Três viajantes

7 de janeiro de 2019 0 Por Leandro Marçal
“É necessário sair da ilha para ver a ilha, não nos vemos se não saímos de nós.” – Trecho do livro O conto da ilha desconhecida, do escritor português José Saramago

L. teve uma ideia genial. Chamou D. e B., seus amigos mais próximos, e expôs o plano mirabolante: atravessariam o continente até chegar à ilha secreta, na qual se escondia um tesouro de valor incalculável. Era comum ver L., D. e B. juntos para lá e para cá. Um trio inseparável, comentado pela cidade.

Com um mapa na mesa, caneta e lápis nas mãos, L. traçou a rota. Para chegarem ao outro lado da travessia, teriam que seguir este e aquele caminho. Explicou o funcionamento da bússola, apostava nas habilidades de remar de B. e na especialidade de D. sentir o tempo da água se acalmar. Não tinha como dar errado. Mesmo com medo, toparam a jornada. Ninguém poderia abandonar o barco. Se um caísse na água, os outros o salvariam. Se um afundasse, todos afundariam. B. criava lemas de autoajuda.
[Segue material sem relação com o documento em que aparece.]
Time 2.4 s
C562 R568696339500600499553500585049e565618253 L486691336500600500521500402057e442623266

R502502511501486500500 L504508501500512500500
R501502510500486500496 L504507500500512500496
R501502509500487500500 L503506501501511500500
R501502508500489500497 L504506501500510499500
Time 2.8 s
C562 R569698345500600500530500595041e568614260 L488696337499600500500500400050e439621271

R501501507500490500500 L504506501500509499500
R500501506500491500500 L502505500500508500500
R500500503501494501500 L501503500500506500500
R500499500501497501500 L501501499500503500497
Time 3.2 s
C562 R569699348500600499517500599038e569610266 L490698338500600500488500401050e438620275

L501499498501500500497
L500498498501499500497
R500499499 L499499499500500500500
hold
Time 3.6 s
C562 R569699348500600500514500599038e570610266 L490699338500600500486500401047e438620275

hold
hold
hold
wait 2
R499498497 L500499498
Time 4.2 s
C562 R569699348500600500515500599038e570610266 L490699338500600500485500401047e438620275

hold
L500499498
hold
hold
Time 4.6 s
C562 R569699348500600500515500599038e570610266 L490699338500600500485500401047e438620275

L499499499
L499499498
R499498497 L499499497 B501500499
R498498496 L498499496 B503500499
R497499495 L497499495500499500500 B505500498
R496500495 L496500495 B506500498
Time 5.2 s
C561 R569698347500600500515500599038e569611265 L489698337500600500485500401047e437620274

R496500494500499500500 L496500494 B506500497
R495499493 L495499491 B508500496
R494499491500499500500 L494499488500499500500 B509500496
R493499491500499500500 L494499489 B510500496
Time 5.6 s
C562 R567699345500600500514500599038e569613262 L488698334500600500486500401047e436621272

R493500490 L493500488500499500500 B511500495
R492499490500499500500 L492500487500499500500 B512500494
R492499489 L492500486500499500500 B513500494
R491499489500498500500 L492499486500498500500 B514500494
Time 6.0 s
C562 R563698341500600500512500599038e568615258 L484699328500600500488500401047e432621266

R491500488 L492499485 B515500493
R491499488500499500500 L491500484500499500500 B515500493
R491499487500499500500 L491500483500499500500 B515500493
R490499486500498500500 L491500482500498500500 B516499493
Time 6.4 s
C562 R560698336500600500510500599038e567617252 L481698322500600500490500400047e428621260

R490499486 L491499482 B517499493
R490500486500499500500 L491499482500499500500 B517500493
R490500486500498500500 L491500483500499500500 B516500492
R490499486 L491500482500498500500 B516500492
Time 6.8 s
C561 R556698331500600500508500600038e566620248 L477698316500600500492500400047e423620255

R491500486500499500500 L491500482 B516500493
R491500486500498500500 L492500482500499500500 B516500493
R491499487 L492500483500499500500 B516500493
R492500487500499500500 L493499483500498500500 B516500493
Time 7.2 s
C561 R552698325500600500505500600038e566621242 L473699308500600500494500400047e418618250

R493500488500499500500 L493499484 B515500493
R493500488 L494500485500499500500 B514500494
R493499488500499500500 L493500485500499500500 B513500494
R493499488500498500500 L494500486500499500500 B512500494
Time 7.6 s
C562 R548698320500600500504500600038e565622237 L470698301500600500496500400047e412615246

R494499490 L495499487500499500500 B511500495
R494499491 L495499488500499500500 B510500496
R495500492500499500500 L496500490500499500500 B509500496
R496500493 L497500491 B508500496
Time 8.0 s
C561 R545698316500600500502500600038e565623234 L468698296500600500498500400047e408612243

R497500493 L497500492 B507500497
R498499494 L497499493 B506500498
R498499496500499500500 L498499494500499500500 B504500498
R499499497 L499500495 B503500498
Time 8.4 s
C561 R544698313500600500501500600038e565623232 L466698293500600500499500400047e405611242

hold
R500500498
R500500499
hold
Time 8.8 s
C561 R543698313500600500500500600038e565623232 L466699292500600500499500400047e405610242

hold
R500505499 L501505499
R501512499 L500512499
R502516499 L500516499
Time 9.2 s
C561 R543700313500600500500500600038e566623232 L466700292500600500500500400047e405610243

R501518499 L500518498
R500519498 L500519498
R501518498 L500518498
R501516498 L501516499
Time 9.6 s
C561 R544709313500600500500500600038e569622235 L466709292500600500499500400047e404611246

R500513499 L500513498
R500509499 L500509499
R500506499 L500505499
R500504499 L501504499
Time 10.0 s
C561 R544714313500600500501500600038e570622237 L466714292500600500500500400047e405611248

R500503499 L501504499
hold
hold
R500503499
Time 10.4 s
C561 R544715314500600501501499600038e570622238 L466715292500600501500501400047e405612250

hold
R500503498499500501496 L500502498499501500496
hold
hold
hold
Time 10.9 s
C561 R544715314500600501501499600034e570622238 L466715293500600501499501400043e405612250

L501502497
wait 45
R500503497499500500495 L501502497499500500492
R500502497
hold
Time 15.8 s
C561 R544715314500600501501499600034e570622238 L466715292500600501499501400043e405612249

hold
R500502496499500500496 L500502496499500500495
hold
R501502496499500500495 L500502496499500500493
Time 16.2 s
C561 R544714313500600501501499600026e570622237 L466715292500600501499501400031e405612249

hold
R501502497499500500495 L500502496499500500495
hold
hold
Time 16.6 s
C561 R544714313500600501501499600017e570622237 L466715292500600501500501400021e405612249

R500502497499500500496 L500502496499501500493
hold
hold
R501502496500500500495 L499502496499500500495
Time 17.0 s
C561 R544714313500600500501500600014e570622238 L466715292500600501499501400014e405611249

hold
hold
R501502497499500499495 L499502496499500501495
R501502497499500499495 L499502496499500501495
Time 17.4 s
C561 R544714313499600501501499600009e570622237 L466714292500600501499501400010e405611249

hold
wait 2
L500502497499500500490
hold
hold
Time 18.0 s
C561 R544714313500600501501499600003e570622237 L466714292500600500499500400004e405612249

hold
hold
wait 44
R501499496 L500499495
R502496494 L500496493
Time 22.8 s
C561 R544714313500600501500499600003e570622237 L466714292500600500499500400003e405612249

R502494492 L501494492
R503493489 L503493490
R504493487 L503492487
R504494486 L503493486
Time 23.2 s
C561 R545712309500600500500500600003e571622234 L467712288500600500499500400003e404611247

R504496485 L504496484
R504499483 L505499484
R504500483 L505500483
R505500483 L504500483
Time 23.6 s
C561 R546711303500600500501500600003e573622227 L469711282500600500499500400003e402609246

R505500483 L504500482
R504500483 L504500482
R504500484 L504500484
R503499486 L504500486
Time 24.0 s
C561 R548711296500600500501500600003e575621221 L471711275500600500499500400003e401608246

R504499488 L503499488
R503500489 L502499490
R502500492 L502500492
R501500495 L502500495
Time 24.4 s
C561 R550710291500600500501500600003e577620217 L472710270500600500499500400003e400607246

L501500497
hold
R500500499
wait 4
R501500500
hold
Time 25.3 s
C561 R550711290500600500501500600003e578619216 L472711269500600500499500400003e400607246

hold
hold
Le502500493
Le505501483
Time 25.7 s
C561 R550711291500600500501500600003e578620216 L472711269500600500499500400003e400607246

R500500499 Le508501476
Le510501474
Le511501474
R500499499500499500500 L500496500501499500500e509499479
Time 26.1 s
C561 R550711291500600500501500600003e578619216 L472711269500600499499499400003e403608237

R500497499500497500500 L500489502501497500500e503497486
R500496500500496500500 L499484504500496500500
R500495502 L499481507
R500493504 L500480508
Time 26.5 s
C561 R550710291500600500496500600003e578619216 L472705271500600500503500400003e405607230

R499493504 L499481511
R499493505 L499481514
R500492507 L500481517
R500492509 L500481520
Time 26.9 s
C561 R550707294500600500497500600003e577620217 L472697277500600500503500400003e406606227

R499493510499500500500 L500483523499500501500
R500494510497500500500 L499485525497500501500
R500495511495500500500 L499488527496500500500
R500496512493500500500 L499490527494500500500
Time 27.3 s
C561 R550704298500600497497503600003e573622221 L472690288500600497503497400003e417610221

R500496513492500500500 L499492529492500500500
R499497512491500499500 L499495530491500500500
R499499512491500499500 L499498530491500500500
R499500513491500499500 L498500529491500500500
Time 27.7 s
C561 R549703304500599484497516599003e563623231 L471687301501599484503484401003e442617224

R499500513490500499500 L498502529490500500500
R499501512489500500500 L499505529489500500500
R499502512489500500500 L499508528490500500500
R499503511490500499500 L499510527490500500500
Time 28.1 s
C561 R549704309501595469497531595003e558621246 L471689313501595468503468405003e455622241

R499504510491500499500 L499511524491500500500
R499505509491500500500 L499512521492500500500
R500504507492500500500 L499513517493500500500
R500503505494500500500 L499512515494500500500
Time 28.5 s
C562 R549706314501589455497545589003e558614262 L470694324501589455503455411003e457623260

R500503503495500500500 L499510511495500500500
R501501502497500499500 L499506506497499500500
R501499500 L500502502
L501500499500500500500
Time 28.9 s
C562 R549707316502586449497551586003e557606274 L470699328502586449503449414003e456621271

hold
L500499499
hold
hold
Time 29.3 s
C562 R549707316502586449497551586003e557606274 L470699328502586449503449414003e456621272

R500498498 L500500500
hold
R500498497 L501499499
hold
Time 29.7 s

A missão de L. era conseguir as ferramentas necessárias para a viagem. Antes da partida, levou suprimentos, coletes salva-vidas e tudo que precisavam. As famílias dos viajantes estavam orgulhosas dos planos ambiciosos.

E começaram a remar, remar. Até passar das primeiras ondas, os três estavam empolgados. B. e D. discutiam para sincronizar a velocidade das remadas, L. manipulava a bússola. Olhava o mapa, sentia a direção do vento. D. ouvia as instruções, sentia vergonha de discordar a cada balanço do barco. B. remava contrariado, mas não levou a própria bússola, tampouco sabia interpretar mapas.

Alto-mar. O caminho até o continente dourado era longo. Frio e chuva. Revezavam no uso de baldes para tirar água do barco. L. não tinha habilidades físicas. D. remava mais lentamente ao pensar nos problemas deixados em terra. B. reclamava, dizia fazer mais força que os outros dois.

Quando a tempestade começou, o barco balançava de um lado para o outro. Sentiam medo de morrer afogados. L. levou um colete reserva para cada um e já previa o afundamento do barco, mas ficou quieto. B. não gostou daquele modelo, preferia coletes amarelos. D. não sabia como amarrar o equipamento no corpo em caso de emergência, mas não se preocupou em perguntar como fazê-lo.

A tempestade se acalmava quando B. sugeriu que os outros dois descansassem um pouco. Ao acordarem, L. e D. notaram seu sumiço e o de dois coletes salva-vidas. B., muito esperto, usou o rádio para pedir ajuda à sua família na madrugada. Àquela hora, já aproveitava a água quente e a sopa da mãe. Em terra, repetia a incompetência de L. e D. para levar o barco adiante.

Os dois perceberam que não daria para chegar à ilha do tesouro. Resolveram voltar para casa. Remaram em sincronia por um dia inteiro. D. repetia, a cada remada, a gratidão e reconhecimento pelo planejamento minucioso de L., mesmo que não tenha dado certo. Sua busca por mapas, bússolas, coletes e remos não seria em vão. L. desconfiava.

Dormiram. Quando L. acordou, viu um bilhete escrito por D.: “a equipe de resgate passou de madrugada e você não acordou, só cabia um de nós no bote. Voltarei em breve para te resgatar”.

D. voltou e encontrou o barco vazio. Ficou muito irritado com L.: ele se jogou no mar. Morreu afogado. B. chorou e o acusou de fraqueza, D. lamentou a falta de paciência de L., cujo corpo nunca foi encontrado.